Under the 1987 and 1988 versions of 2 U.S.C. § 58(e),3 a Senator was entitled to reimbursement for actual travel expenses not exceeding a per diem amount.   The 1987-88 Senate regulations indicated that travel expenses included charges for lodging.   Congressional Handbook App. D § III(B)(1)(a) (Senate ed. Jan. 1988).   With respect to travel vouchers, these regulations instructed persons travelling on Senate business to record their expenditures, “noting each item at the time the expense is incurred, together with the date,” and to use this information for “the proper preparation of travel vouchers.”  Id. at App. D § I(D).   Whenever possible, such travel vouchers were to be “supported by receipts.”  Id.

 These rules contemplate that persons travelling on Senate business will support their requests for reimbursement with truthful vouchers and accurate supporting receipts.   They impose a duty of honesty and necessarily operate on the assumption that those submitting vouchers will not lie.   Drawing this conclusion requires no resolution of ambiguities in the Senate's internal rules.

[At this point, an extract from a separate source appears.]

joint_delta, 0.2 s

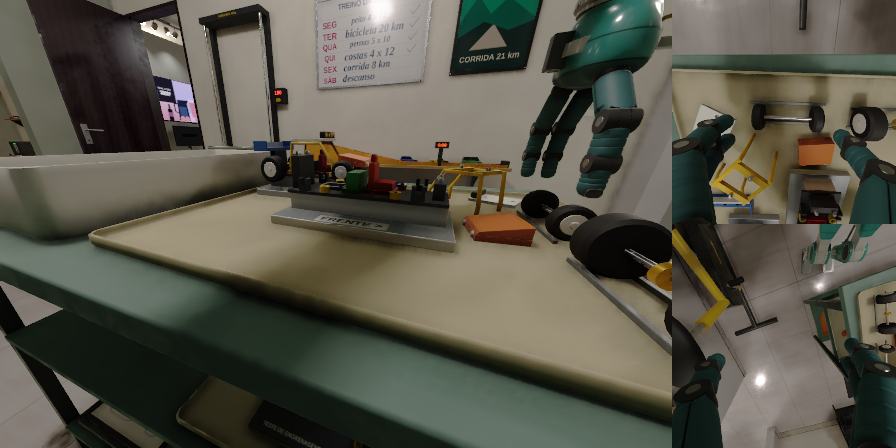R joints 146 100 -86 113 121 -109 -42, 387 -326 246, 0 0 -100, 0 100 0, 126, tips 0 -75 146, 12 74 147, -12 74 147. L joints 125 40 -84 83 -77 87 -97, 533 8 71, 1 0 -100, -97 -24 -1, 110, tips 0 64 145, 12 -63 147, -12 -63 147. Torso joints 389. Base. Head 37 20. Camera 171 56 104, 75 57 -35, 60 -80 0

As Durenberger sees it, however, a court may find his false statements material only if it determines that the 1987-88 Senate rules did not permit him to be reimbursed for expenses connected with a lodging he owned.4  Since the rules are uncertain on this subject, he thinks the court would have to make “an initial policy determination of a kind clearly for nonjudicial discretion,” Baker v. Carr, 369 U.S. 186, 217, 82 S.Ct. 691, 710, 7 L.Ed.2d 663 (1962), in an area lacking “judicially discoverable and manageable standards for resolving” the issue, id.   This miscasts the issue.   The question is not whether Durenberger was entitled to reimbursement if he had submitted truthful vouchers, but whether the false statements in his vouchers were material because they were “capable of influencing” the Senate's reimbursement decision.  United States v. Diggs, 613 F.2d 988, 999 (D.C.Cir.1979), cert. denied, 446 U.S. 982, 100 S.Ct. 2961, 64 L.Ed.2d 838 (1980).   As § 58(e) states, reimbursement may not exceed actual expenses.   Where a traveller stays affects how much he pays for lodging.   There is a significant and important difference between expenses sought for staying in one's own home and the cost of a night in a hotel room.   The former involves self-dealing, the latter an arm's length transaction.   It is easy to determine the accuracy of expenses reported for a hotel room.   It is not so simple to figure out the validity of expenses reported for a one-night stay in one's own home.   How was the Senate to know if Durenberger's “actual” cost of spending one night in his condominium was in fact the $85 he requested?   Had the Senate known of Durenberger's alleged ownership interest in the condominium, it might have sought additional information to verify that amount.   Was it material that, rather than staying in a rented room, as he reported, Durenberger stayed in his own condominium?   The answer quite clearly is yes, it was material to the amount of reimbursement.   In giving that answer, a court does not impose on the Senate its version of what is and what is not reimbursable.   Even if Durenberger is correct that in 1987 Senators could be reimbursed for staying in property they owned, the Senate rules demanded vouchers that were truthful about this.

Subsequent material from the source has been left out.